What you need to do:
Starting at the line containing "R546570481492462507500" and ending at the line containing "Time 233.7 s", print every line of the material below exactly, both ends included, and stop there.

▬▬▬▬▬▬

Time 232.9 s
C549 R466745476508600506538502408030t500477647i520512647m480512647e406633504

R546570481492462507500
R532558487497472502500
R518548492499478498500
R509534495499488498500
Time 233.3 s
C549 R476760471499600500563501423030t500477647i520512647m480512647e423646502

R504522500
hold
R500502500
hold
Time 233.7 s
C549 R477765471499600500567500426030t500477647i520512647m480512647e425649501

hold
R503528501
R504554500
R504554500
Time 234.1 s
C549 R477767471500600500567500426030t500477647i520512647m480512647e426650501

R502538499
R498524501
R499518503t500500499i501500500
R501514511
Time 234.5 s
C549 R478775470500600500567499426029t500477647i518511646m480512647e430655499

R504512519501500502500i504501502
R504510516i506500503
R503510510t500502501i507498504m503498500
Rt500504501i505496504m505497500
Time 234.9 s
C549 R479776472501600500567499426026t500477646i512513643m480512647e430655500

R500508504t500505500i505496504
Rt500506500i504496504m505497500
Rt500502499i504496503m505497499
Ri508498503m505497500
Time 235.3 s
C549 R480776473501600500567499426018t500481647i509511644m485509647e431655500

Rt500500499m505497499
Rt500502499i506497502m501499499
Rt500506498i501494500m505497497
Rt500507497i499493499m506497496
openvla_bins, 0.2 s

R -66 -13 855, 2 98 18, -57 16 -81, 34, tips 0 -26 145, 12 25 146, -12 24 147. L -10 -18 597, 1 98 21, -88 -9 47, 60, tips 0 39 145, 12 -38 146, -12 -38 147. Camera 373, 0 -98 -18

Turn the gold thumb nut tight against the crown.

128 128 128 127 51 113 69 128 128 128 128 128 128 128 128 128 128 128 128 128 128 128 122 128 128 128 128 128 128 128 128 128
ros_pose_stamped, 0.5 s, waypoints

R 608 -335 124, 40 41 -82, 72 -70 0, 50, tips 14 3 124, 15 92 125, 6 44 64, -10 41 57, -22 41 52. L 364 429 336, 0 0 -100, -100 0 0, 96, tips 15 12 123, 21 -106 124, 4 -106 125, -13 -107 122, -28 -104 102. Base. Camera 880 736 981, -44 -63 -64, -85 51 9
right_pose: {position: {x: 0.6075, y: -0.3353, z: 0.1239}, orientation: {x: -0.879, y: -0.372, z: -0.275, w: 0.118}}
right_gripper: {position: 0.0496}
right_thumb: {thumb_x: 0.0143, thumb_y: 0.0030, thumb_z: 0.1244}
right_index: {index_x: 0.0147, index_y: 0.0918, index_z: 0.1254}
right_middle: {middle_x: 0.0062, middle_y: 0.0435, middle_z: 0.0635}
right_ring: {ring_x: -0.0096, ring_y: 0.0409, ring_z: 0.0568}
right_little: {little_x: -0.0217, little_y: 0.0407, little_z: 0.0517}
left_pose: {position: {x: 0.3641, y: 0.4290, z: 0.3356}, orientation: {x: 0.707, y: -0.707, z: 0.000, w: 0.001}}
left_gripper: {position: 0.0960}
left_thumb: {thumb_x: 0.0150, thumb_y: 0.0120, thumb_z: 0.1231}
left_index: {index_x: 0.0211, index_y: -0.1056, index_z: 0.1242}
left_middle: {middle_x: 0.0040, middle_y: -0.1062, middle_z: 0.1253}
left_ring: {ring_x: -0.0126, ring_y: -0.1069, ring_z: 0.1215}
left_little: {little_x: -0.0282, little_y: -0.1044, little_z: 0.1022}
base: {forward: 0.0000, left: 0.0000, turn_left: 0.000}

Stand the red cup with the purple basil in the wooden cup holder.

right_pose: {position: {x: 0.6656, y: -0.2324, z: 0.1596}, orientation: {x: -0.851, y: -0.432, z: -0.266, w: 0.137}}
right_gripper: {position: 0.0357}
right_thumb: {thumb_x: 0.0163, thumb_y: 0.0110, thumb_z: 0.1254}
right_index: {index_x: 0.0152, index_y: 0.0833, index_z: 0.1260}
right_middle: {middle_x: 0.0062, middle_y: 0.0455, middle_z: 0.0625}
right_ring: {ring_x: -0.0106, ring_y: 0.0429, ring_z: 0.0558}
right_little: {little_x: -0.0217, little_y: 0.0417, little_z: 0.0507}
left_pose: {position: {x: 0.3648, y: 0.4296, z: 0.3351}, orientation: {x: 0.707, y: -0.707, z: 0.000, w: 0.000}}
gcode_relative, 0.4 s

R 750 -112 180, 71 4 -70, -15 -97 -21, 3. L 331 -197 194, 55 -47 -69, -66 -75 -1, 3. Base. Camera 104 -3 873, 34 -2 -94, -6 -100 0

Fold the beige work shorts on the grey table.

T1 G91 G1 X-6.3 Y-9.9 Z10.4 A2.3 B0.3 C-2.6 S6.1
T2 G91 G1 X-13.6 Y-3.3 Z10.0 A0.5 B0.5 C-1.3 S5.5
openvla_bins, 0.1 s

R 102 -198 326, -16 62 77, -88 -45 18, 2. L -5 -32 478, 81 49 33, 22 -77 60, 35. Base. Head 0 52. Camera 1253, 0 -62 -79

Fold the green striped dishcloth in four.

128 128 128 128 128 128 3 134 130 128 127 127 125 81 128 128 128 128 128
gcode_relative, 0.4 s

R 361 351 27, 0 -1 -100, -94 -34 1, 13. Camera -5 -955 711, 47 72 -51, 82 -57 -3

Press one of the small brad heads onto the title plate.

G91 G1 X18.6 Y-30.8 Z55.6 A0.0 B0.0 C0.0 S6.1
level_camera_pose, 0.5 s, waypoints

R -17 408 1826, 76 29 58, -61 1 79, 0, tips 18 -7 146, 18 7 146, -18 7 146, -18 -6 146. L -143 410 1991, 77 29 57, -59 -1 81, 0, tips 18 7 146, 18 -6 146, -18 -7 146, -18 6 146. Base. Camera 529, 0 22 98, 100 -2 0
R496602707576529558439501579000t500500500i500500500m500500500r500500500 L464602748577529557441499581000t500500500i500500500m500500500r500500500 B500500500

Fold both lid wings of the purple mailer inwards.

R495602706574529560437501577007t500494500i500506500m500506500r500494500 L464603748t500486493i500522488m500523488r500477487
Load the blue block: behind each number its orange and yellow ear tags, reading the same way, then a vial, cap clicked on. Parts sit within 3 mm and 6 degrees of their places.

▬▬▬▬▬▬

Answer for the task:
R546570481492462507500
R532558487497472502500
R518548492499478498500
R509534495499488498500
Time 233.3 s
C549 R476760471499600500563501423030t500477647i520512647m480512647e423646502

R504522500
hold
R500502500
hold
Time 233.7 s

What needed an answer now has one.